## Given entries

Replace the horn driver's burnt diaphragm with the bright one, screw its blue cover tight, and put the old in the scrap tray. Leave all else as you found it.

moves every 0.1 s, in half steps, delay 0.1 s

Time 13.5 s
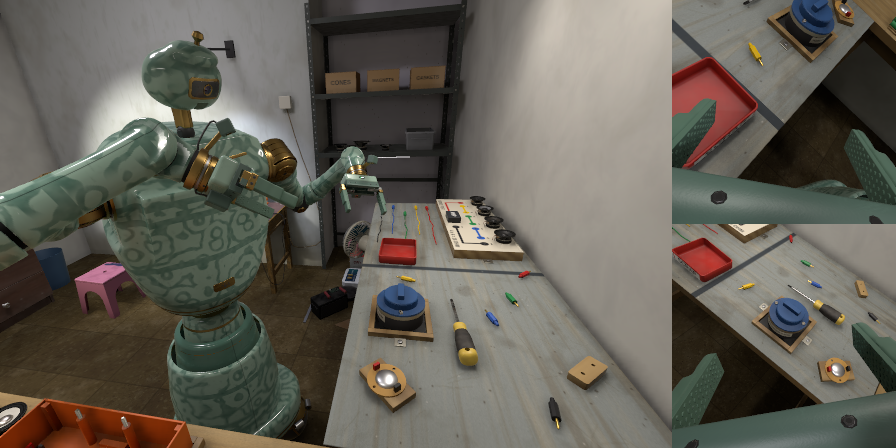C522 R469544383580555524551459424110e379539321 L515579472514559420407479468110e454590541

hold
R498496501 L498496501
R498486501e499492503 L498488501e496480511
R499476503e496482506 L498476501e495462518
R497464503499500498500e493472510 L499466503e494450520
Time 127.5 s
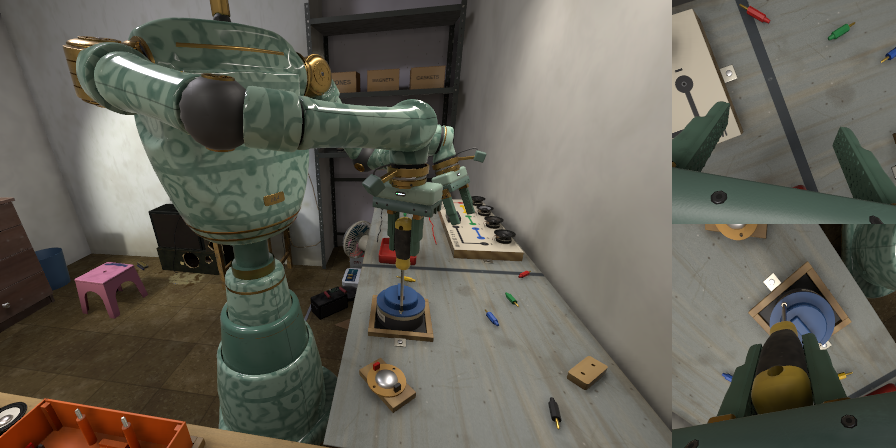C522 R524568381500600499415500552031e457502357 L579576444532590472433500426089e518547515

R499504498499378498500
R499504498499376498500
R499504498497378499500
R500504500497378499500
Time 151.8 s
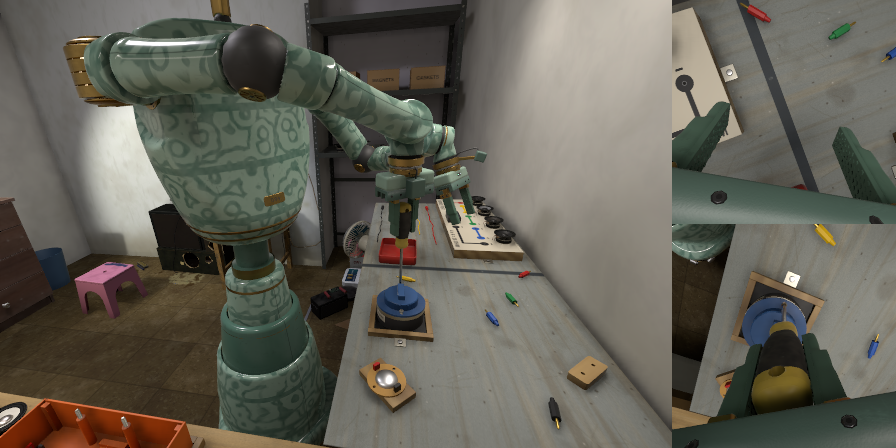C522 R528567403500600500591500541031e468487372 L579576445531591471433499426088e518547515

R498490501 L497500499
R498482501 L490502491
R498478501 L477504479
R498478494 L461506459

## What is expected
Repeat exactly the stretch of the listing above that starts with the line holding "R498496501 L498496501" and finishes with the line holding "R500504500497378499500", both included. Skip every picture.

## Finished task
R498496501 L498496501
R498486501e499492503 L498488501e496480511
R499476503e496482506 L498476501e495462518
R497464503499500498500e493472510 L499466503e494450520
Time 127.5 s
C522 R524568381500600499415500552031e457502357 L579576444532590472433500426089e518547515

R499504498499378498500
R499504498499376498500
R499504498497378499500
R500504500497378499500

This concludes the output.